Scientists are going to use the moon as a giant particle detector




What is the Moon? In addition to the impact on the earth tides and inspiration of poets, lighting your way at night and Neil Armstrong providing spaces for walking, for what else you can use the moon? If you ask scientists from the University of Southampton, they will tell you that the satellite of our planet can be used as huge particle detector. Radio telescopes “square kilometer lattice» (SKA) scientists are going to use the mass of the satellite to search for cosmic rays of ultrahigh-energy (UHE).

Despite the very serious advancement of science in the last century, in the universe there is still a lot of interesting puzzles that we have yet to unravel. One of these puzzles are cosmic particles of ultrahigh energies. Particles that form the streams of ultrahigh-energy have kinetic energy, which is several orders of magnitude higher than that of other cosmic-ray particles, and is more than 1018 eV (electron volts). Discovered in 1991 by a particle, later dubbed the “God particle”, had an energy of 3 × 1020 eV, which is the equivalent of a baseball flying at a speed of 100 km / h – a crazy amount of energy to subatomic particles. According to scientists, these cosmic particles must be relatively young, otherwise they would dissipate energy along with a scattering of photons. That is why the solution to this issue is the most important for modern cosmology.

From the words of the team of scientists from Southampton, the particles of ultrahigh energies are incredibly rare and difficult to find. They were discovered when they hit the upper atmosphere, where they are faced with atoms and scattered in the nanosecond energy flux of radio emission. As you might guess, in the presence of particles of ultrahigh energy flow at a rate of one particle per square kilometer per century scientists rather difficult to work with, simply because the working material is in a catastrophic deficit.
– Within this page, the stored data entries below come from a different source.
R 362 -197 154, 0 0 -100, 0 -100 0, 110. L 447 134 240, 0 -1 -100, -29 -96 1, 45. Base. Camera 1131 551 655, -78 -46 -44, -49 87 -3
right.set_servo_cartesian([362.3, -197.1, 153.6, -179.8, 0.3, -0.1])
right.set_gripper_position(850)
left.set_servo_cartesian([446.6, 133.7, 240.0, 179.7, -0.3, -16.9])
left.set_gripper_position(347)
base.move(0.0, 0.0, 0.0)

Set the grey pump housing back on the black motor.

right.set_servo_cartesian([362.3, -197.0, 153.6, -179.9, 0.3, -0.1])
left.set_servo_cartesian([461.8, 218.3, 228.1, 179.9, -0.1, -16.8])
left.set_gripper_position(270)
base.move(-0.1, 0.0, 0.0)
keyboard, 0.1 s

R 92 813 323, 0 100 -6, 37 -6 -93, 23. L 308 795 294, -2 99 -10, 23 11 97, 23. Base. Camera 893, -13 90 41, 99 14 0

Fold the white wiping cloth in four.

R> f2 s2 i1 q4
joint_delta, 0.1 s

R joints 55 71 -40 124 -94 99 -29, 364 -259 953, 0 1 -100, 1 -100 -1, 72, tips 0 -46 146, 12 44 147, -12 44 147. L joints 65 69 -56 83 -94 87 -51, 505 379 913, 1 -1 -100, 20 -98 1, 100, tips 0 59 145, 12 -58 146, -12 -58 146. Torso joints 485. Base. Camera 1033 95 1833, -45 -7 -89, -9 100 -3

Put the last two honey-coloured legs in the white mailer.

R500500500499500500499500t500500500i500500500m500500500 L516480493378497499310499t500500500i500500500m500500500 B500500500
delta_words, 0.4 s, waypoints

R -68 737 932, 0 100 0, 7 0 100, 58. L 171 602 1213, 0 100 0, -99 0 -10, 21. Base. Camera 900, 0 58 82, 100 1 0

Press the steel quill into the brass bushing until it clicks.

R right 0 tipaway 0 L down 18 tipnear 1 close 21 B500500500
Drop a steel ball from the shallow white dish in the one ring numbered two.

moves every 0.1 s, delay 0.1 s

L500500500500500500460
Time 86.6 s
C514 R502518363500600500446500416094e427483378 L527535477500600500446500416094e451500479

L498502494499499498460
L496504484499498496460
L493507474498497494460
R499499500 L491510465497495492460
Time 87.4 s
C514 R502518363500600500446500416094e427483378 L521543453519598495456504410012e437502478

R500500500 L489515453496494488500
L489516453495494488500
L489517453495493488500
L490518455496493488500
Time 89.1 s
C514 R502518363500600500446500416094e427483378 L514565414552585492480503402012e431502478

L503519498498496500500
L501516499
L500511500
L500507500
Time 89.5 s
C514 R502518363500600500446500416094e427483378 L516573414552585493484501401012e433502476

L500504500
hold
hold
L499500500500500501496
Scientists have attempted to solve this problem by using larger detectors, such as an array of telescopes located in the territory of 3,000 square kilometers in the Observatory Pierre Auger, located in Argentina. But the team came up from Southampton to use something better. As an object for collision with these cosmic particles scientists want to use the moon.
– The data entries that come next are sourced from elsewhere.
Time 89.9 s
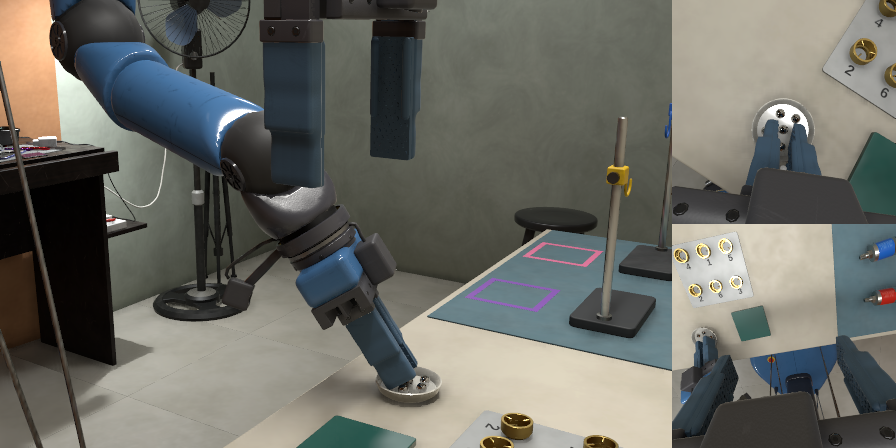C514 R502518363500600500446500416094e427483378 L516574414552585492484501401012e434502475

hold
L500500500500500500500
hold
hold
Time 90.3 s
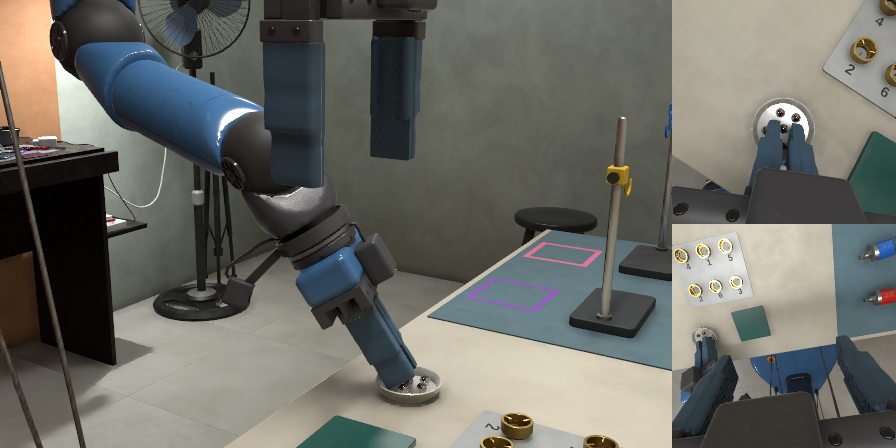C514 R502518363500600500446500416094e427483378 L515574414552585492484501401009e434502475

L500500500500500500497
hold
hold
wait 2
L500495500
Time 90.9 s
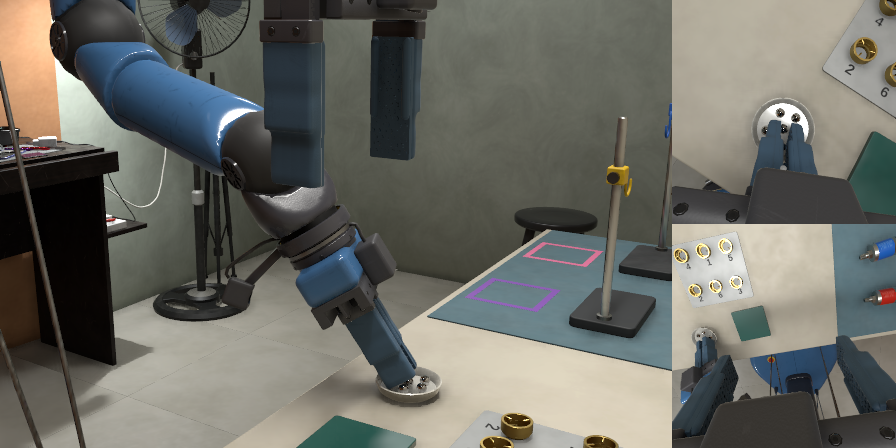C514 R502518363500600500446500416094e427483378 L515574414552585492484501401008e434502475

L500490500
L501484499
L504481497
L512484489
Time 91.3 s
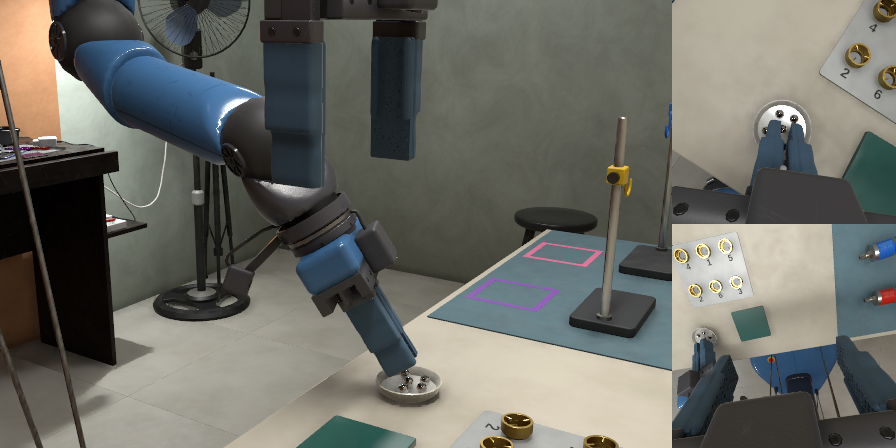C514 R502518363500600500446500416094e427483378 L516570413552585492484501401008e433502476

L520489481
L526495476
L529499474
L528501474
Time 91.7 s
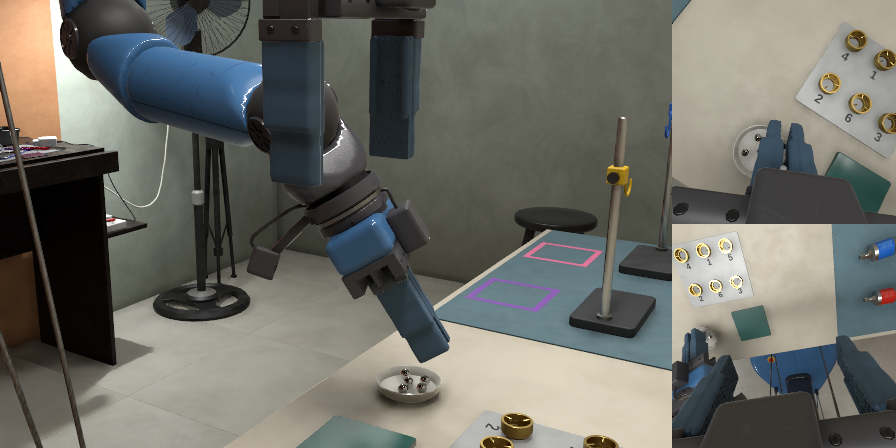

Once cosmic particles hit on an area of ​​19 million square kilometers towards the ground side, they will create emission of radio waves, which can detect a huge, occupying a total of 33 000 square kilometers of South Africa and Australia array of telescopes “square kilometer grid”. This will actually make the moon the biggest in the history of reflecting telescope, while the “square kilometer lattice” will serve as a scholar of the eyepiece.

After the start of this great work of Southampton scientists expect to find about 165 radiation events ultrahigh-energy particles that are much larger than 15 observations of similar events that have occurred this year.

“Cosmic radiation similar amount of energy so rare that you need to have an incredibly large detector to collect the required amount of material to study. Moon in this plan will overshadow the power and size of any of the currently created detectors “- says Justine Bray, a scientist from the Department of Space Magnetism at the University of Southampton.

“If we will make it all work, then we will have the unique chance to learn about where these particles appear.”